Mas afinal, por que não existe uma classificação indicativa em torno dos livros? O Ministério da Justiça e Segurança Pública entende que o assunto é vetado pelo princípio da liberdade de expressão, também prevista na Constituição Federal. A exceção fica por conta das obras regidas pelo Estatuto da Criança e do Adolescente (ECA).
“É importante destacar que a Lei nº 8.069/1990 (Estatuto da Criança e do Adolescente) determina que publicações com conteúdo impróprio ou inadequado para crianças e adolescentes sejam comercializadas em embalagem lacrada, com advertência de seu conteúdo e do art. 79 da Lei nº 8.069/1990, que especifica que: ‘As revistas e publicações destinadas ao público infantojuvenil não poderão conter ilustrações, fotografias, legendas, crônicas ou anúncios de bebidas alcoólicas, tabaco, armas e munições, e deverão respeitar os valores éticos e sociais da pessoa e da família'”, diz o órgão em nota.
O tratamento dado ao assunto no Brasil está alinhado com o de diversos países ao redor do mundo, onde a liberdade de expressão é um valor fundamental.
Sevani Matos, presidente da Câmara Brasileira do Livro
No mercado editorial, a possível distinção de idade para os livros segue a mesma ideia de outros países, como Estados Unidos, Alemanha e França. Apesar da falta de obrigatoriedade, editoras cedem a plataformas de venda, como a Amazon, dados de classificação indicativa sugerida.
Segundo Rafaella Machado, editora do grupo Record, a demanda de padronização de idade para livros voltados ao público jovem vem crescendo, mas explica que há dificuldade em determinar o tema. “A grande dificuldade em padronizar uma classificação indicativa para os livros é determinar uma idade certa de leitura para cada obra, em especial na infância, quando a habilidade e competência do leitor podem ser diferente mesmo em crianças da mesma idade”, explica.
“Na minha opinião, apesar de ser importante sinalizar o tipo de conteúdo presente em uma obra, é ainda mais importante a forma como aquele conteúdo é abordado. Se o livro contém menção a uso de drogas ou menção a abusos, por exemplo, mas essa abordagem é feita com cuidado, passando uma mensagem importante e alertando sobre possíveis consequências, meu medo é que esses avisos afastem o jovem de um livro que justamente está lá para tratar desses assuntos com ele de forma adequada”, completa.
Sevani Matos, presidente da Câmara Brasileira do Livro (CBL), segue a mesma ideia de Machado: “No mercado editorial brasileiro, a indicação etária é utilizada especificamente para livros voltados ao público infantil e infantojuvenil. A orientação de idade nessas obras visa auxiliar pais, educadores e bibliotecários na escolha de conteúdos apropriados para o desenvolvimento de cada faixa etária.
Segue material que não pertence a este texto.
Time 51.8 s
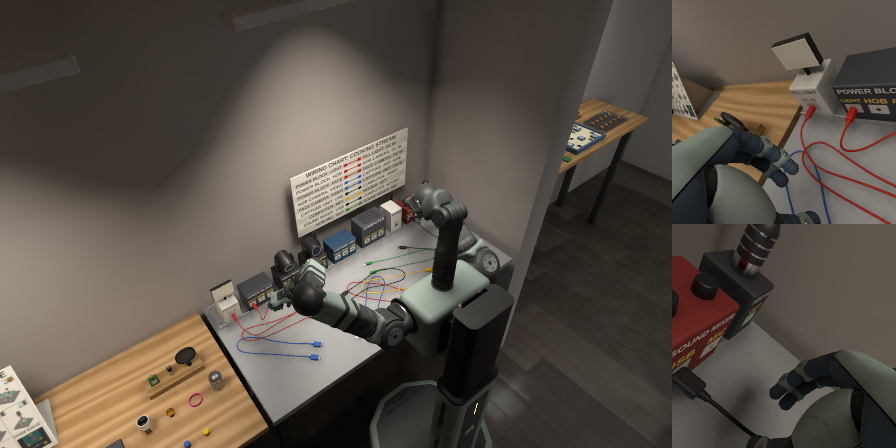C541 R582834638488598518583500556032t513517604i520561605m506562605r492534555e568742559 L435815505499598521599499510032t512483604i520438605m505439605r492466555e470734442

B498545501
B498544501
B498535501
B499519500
Porém, mesmo nesses casos, a indicação é apenas orientativa, não restritiva, pois especialistas acreditam que cada leitor tem um ritmo e uma capacidade únicos para interpretar temas com a orientação de professores e familiares.”
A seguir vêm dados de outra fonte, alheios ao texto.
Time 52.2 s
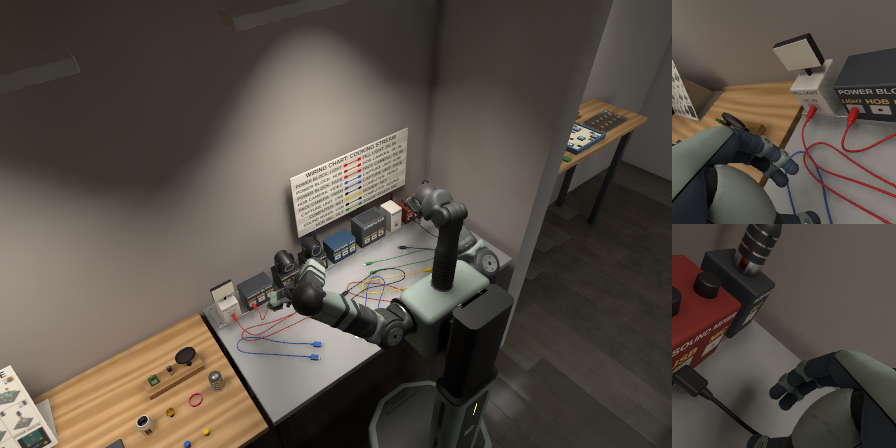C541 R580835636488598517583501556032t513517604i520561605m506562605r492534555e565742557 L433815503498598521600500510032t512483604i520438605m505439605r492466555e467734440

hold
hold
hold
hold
Matos ainda garante que a CBL, responsável por representar editores, livreiros, distribuidores e demais profissionais do setor, não pretende discutir regulamentação em classificação indicativa de livros, alegando que “cabe aos adultos acompanhar as escolhas de leitura dos jovens e mediar temas mais complexos, sem comprometer a curiosidade natural dos leitores”.
Rafaella Machado ainda lembra que o mercado editorial atual é sustentado, na maioria, pelos jovens e é importante não “menosprezar a inteligência do leitor”. A leitura contribui muito para a formação do pensamento crítico, da linguagem e do repertório linguístico do adolescente e nosso papel é orientar esse jovem para que ele possa continuar lendo e pensando sobre o que leu ao longo da vida, oferecendo opções de qualidade para cada etapa de seu desenvolvimento”, conclui.